Program Name Program Size in Bytes
Marco Polo 18,761
Westward Ho! 16,508
Automobile Race 20,575
Orient Express 18,321
Amelia Earhart 20,826
Tour de France 17,686
Appalachian Trail 27,392
Subway Scavenger 37,562
Hong Kong Hustle 41,506
Voyage to Neptune 7,739

All of the programs run on any IBM PC, PCjr, or PC compatible with 128K or more of memory. Remember, Microsoft BASIC itself occupies about 64K of memory; the rest of the memory space is used for the interpreted program code and data.

If you wish to convert the programs to another type of computer or another version of BASIC, be warned that this is a major undertaking. Although the programs use no unusual commands, machine language subroutines, or devious techniques, converting code from one machine to another can be tricky. If you are determined to try, here are some tips that may make your job easier:

PRINT TAB((70 - LEN(X$)) / 2) X$ : RETURN

This prints whatever is in the string X$ centered on a 70-character line. If you are converting the program to one with a smaller screen, the constant 70 should be set equal to your screen width (or a bit less for better aesthetics), and the length of X$ cannot exceed the screen width.

Apple II Family

The main limitations in converting these programs to the Apple II family are memory size and screen size.

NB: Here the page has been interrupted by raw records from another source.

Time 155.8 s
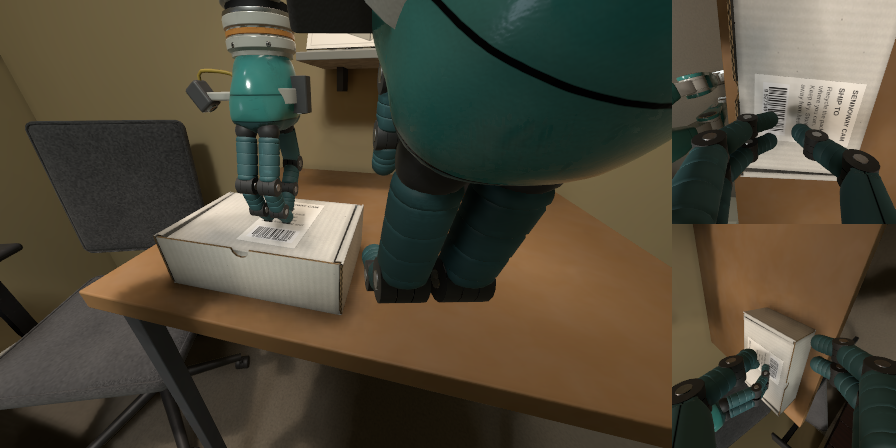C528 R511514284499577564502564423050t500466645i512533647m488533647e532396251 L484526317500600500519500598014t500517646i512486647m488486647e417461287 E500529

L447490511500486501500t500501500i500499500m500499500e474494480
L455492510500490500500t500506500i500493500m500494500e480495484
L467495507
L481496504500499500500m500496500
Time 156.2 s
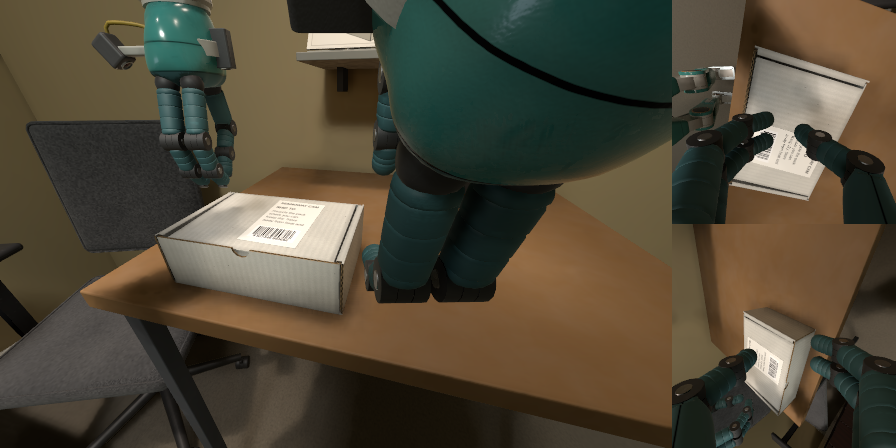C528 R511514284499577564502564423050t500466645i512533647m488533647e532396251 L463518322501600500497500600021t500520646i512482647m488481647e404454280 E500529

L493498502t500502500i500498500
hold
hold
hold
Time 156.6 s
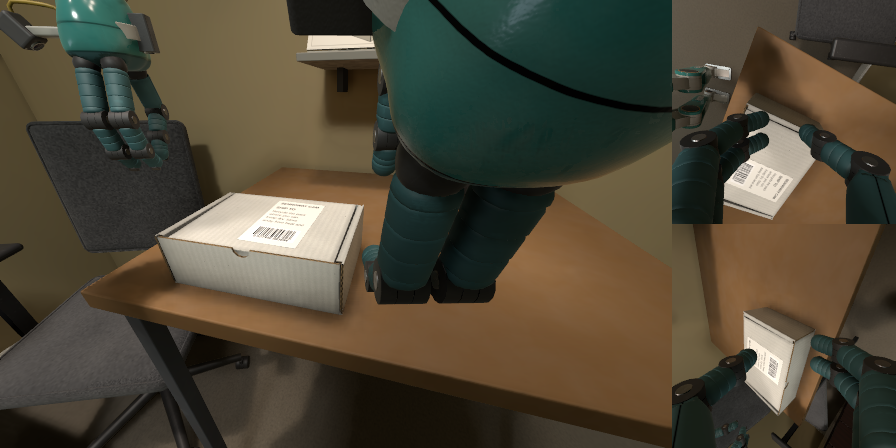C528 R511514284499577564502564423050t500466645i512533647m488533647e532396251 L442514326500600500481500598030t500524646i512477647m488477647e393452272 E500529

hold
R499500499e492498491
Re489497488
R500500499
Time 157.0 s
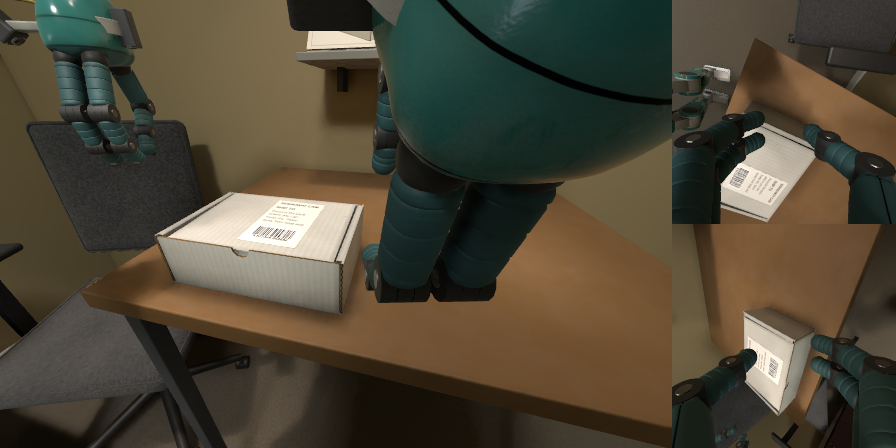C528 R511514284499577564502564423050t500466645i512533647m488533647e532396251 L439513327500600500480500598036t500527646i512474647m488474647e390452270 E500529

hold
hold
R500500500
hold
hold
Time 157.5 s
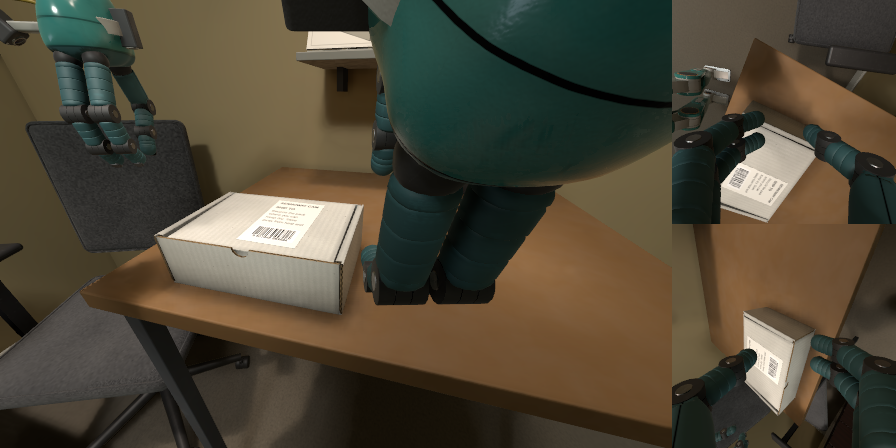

You must have BASIC in ROM with 48K to 64K of free memory, and you must have an 80-column display.

As Applesoft BASIC does not have the IF…THEN…ELSE statement, all of the ELSE constructions must be changed. For example, in Marco Polo the following lines would have to be changed:

1140 IF JL > 20 THEN JL = JL - 10 ELSE JL = INT(JL / 2)
1150 GOTO 3510 : RETURN

Without the ELSE, these statements would become:

1140 IF JL > 20 THEN JL = JL - 10 : GOTO 1150
1145 JL = INT(JL / 2)
1150 GOTO 3510 : RETURN

Applesoft does not have INKEY$; instead GET X$ is used. Applesoft also does not have WHILE or WEND. All programs use INKEY$ in a WHILE…WEND loop to halt execution temporarily. The following is one such routine:

3730 PRINT "Hit any key to continue."
3740 WHILE LEN(INKEY$) = 0 : WEND : RETURN

Here is that same routine in Applesoft BASIC.

3730 PRINT "Hit any key to continue."
3740 GET X$ : IF LEN(X$) = 0 THEN 3740
3745 RETURN

Applesoft does not have the RANDOMIZE statement to vary the starting point of the random-number generator. For RANDOMIZE, you can substitute the following statements at the beginning of each program:

5 INPUT "Please enter a number between 1 and 2000";A
6 FOR I = 1 TO A : RN = RND(1) : NEXT I

You will find a few other minor problems in converting to Applesoft, but most of them will be in the area of aesthetics rather than function. Note that while Applesoft BASIC does not have direct equivalents for some commands like CLS, LOCATE, or PRINT USING, in many cases you can achieve the same effect by using an appropriate PEEK or POKE statement.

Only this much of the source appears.